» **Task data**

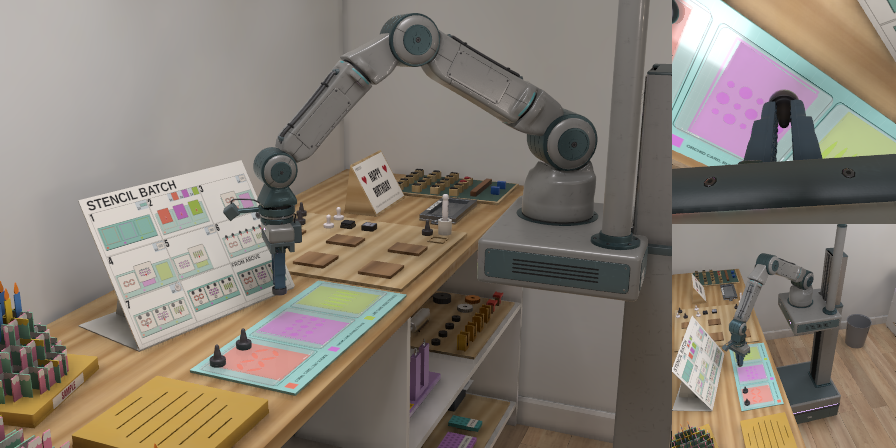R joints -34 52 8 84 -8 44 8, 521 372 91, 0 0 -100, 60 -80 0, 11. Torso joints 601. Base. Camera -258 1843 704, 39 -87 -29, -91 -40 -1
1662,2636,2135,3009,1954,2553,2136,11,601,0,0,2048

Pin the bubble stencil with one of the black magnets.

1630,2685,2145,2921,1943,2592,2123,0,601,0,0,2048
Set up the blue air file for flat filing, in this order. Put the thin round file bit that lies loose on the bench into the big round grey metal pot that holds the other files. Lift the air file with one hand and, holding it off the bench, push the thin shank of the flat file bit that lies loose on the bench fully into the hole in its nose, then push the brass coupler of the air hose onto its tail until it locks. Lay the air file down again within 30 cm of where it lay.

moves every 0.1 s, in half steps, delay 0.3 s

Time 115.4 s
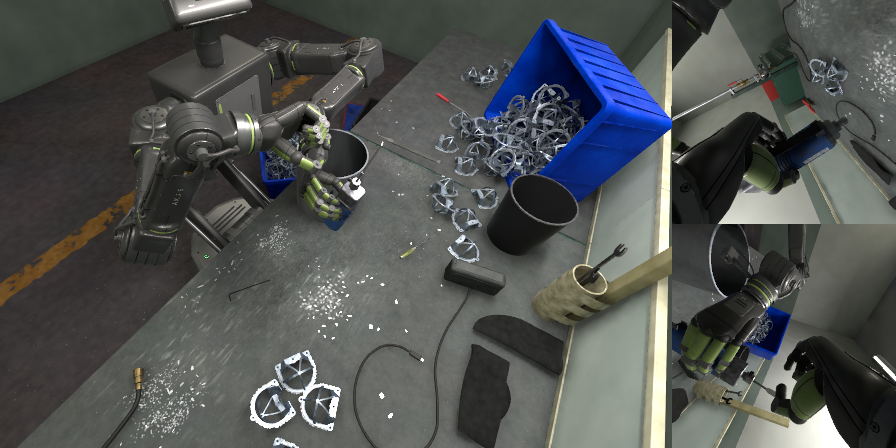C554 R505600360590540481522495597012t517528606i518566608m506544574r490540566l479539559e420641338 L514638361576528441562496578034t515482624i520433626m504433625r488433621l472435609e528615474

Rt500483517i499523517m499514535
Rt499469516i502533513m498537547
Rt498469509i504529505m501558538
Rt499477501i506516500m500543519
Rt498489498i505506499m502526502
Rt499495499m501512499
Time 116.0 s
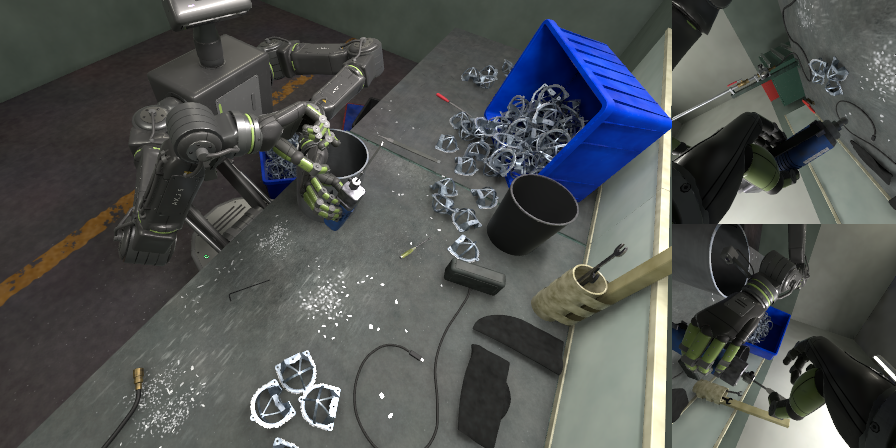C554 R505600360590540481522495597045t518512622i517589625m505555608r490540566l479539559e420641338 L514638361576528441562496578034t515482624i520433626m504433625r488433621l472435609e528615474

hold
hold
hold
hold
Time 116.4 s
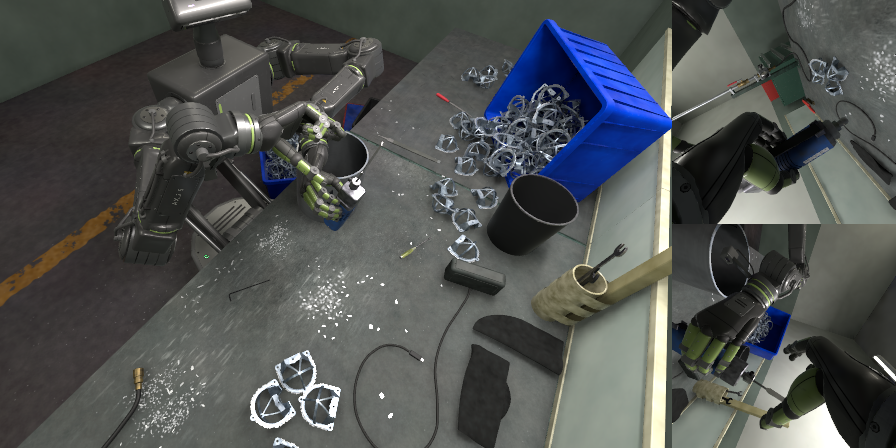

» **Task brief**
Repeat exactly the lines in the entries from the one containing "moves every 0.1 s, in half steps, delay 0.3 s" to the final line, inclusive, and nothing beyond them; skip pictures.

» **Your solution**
moves every 0.1 s, in half steps, delay 0.3 s

Time 115.4 s
C554 R505600360590540481522495597012t517528606i518566608m506544574r490540566l479539559e420641338 L514638361576528441562496578034t515482624i520433626m504433625r488433621l472435609e528615474

Rt500483517i499523517m499514535
Rt499469516i502533513m498537547
Rt498469509i504529505m501558538
Rt499477501i506516500m500543519
Rt498489498i505506499m502526502
Rt499495499m501512499
Time 116.0 s
C554 R505600360590540481522495597045t518512622i517589625m505555608r490540566l479539559e420641338 L514638361576528441562496578034t515482624i520433626m504433625r488433621l472435609e528615474

hold
hold
hold
hold
Time 116.4 s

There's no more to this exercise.